An U.S. can have repetitions. There are three types of such sequences:
\begin{enumerate}
\item $e_1, e_2, \ldots, e_k$ with no repetition: \textbf{finite}
\item $e_1, \ldots, e_{i-i}, e_i, \ldots, e_{j-i}, e_j, \ldots, e_{j+i-1}, e_{j+i}, \ldots, e_k$, where $(e_i = e_j), (e_{i-1} = e_{j+1}), \ldots, (e_1 = e_{j+i-1})$: \textbf{finite}, with two exploratory fases.

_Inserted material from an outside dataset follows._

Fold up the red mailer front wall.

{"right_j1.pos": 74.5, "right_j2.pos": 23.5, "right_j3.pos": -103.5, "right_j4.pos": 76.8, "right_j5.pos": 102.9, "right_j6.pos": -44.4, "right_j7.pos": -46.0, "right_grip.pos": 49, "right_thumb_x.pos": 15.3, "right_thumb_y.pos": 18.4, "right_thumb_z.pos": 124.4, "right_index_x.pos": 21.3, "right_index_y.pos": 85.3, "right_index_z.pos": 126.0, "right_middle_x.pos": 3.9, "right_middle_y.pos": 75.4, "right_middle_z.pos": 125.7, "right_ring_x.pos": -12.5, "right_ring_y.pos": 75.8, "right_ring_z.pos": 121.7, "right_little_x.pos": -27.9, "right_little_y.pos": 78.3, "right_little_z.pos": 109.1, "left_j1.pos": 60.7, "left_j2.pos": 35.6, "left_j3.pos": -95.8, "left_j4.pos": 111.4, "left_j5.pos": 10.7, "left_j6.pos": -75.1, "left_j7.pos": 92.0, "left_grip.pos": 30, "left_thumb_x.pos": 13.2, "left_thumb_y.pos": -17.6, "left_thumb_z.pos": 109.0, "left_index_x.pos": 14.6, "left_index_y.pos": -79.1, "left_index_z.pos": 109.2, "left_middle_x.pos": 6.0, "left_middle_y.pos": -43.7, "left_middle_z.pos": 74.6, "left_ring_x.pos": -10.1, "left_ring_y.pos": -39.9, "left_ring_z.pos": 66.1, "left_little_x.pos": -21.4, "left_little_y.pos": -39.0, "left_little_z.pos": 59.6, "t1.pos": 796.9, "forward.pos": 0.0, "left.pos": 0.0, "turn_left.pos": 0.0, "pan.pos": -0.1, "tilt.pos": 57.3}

\item $e_1, \ldots, e_{i}, \ldots, e_j, \ldots, e_{j+i-1}, \ldots$: \textbf{infinite/cyclic}
\end{enumerate}

\begin{mylemma}
The expected length of a finite sequence is $\Theta(1)$.
\end{mylemma}
\begin{proof}[Proof-sketch]
Let $k$ = \# sequence. There is an exploratory phase with length $\ge \frac{k}{3}$. The probability of an exploratory sequence of ength $k$ drops exponentially with $k$. Therefore, this leads to a geometric series: $\Theta(1)$. 
\end{proof}

\begin{mylemma}
An infinite sequence appears with probability $O(\frac{1}{n^2})$.
\end{mylemma}
\begin{proof}[Proof-sketch]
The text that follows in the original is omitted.